The following reference may be pertinent to your question:
2010 Ask the FDA and CLIA Transcript
Ask the FDA and CMS/CLIA
October 11, 2010
AABB 2010 Annual Meeting
Baltimore, Maryland
FDA
Jay Epstein - Director, Office of Blood Research & Review, CBER
Ellen Lazarus - Director, Division of Human Tissues in the Office of Cells, Tissue and Gene Therapy, CBER
Hira Nakhasi - Director, Division of Emerging and Transfusion Transmitted Diseases, Office of Blood Research & Review, CBER
Paul Mied - Deputy Director, Division of Emerging and Transfusion Transmitted Diseases, Office of Blood Research & Review, CBER
Judy Ciaraldi - Consumer Safety Officer, Division of Blood Applications, Office of Blood Research & Review, CBER
Lore Fields - Consumer Safety Officer, Blood & Plasma Branch, Division of Blood Applications, Office of Blood Research & Review, CBER
Sharon O'Callaghan - Program Surveillance Branch, Office of Compliance & Biologics Quality, CBER
CMS
Penelope Meyers - Division of Laboratory Services, Survey & Certification Group, Center for Medicaid & State Operations at CMS
Moderator
M. Allene Carr-Greer, Director, Regulatory Affairs, AABB
Question 4: We perform all routine testing using gel technology. We also perform electronic crossmatches. For patients in whom clinically significant antibodies have been identified, is it sufficient to perform only a gel antiglobulin crossmatch? Does this satisfy the CLIA requirement to perform a test to detect ABO incompatibility?
MS. MEYERS: For this question, before I start, I would like to just make the comment that the answers that I will be giving to the questions today are based on the CLIA regulations.
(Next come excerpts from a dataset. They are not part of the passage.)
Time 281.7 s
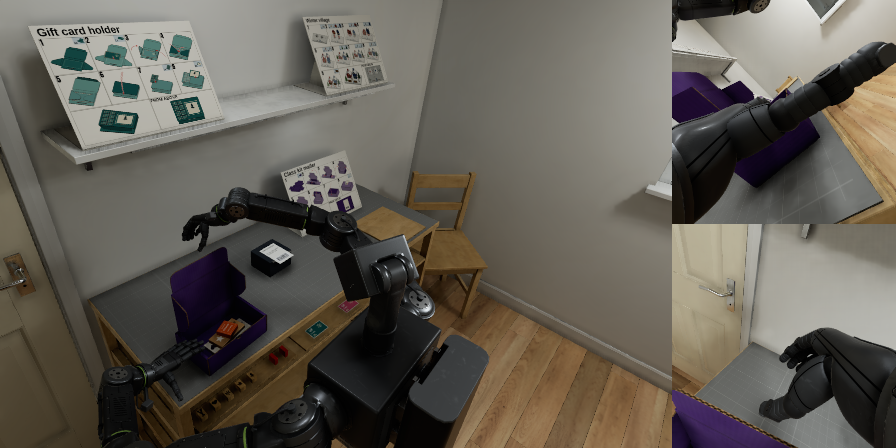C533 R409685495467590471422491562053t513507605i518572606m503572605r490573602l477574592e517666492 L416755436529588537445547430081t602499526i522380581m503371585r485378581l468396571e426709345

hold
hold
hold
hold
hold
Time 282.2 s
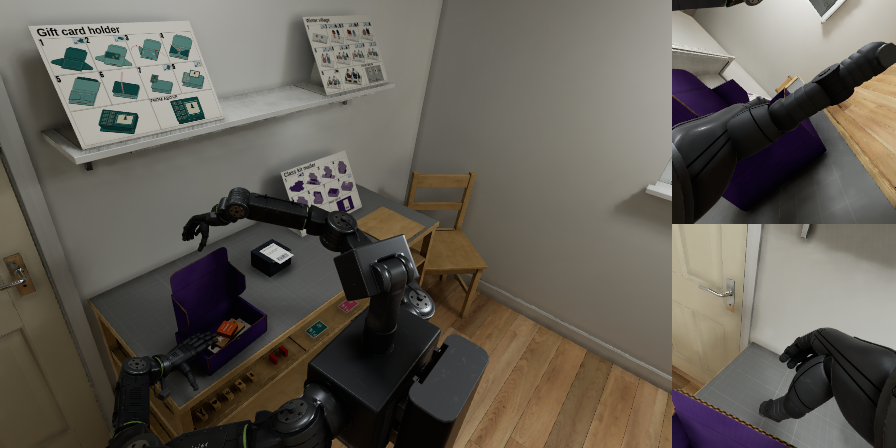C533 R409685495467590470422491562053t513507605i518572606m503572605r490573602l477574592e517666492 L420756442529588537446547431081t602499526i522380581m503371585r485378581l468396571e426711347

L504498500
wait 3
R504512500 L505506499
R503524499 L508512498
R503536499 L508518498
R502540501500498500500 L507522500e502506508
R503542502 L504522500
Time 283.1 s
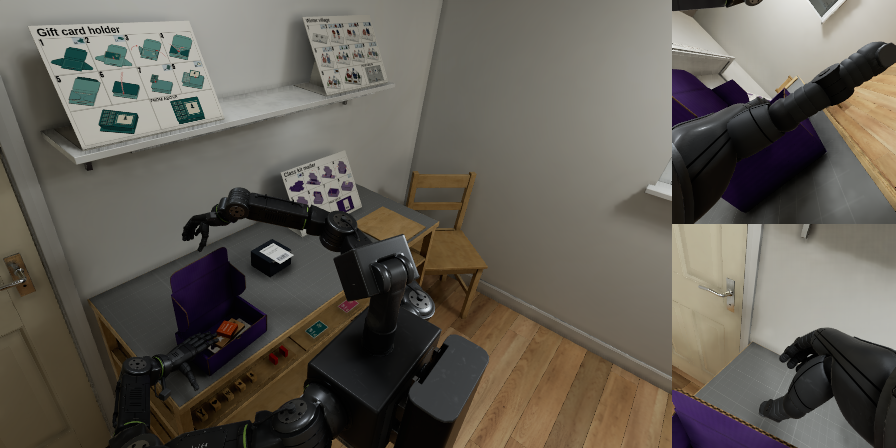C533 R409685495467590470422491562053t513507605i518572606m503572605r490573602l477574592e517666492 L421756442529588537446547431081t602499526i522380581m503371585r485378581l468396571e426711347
However, I would like to remind the audience that many laboratories choose to obtain their CLIA certification through a CMS-approved accreditation organization, of which there are six. One of which is AABB. These laboratories must follow all the requirements of their chosen accreditation organization which may be more stringent than the CLIA requirements.
Now back to the question. Actually, these CLIA requirements for crossmatching are based on the FDA requirements for crossmatching, and FDA and CMS have collaborated in preparing the answer to this question. The simple answer is that the IgG gel card does not fulfill the requirement to demonstrate ABO incompatibility. There are two issues involved here. First, the labeling clearly indicates that the IgG gel card is for direct and indirect antiglobulin tests. In other words, detection of cell-bound IgG antibodies. While the limitation section of the package insert states that some IgM antibodies may react, this limitation should not be interpreted to mean that the card is capable of detecting all IgM antibodies, particularly ABO antibodies. Secondly, the IgG gel card is a low ionic test system and there have been reports that ABO incompatibilities, due to IgM antibodies, can be missed when the antibodies are weak and the test is low ionic strength. While we acknowledge that there is continuing debate on this topic, but with the knowledge of these reports and in the absence of data from the reagent manufacturer to support the use of a low ionic strength system for detection of ABO incompatibility due to IgM antibodies, we believe it is not appropriate for users to omit some kind of test to detect these incompatibilities. And for eligible patients, an electronic crossmatch would fulfill the requirements. An immediate spin crossmatch, of course, is an acceptable method for all patients.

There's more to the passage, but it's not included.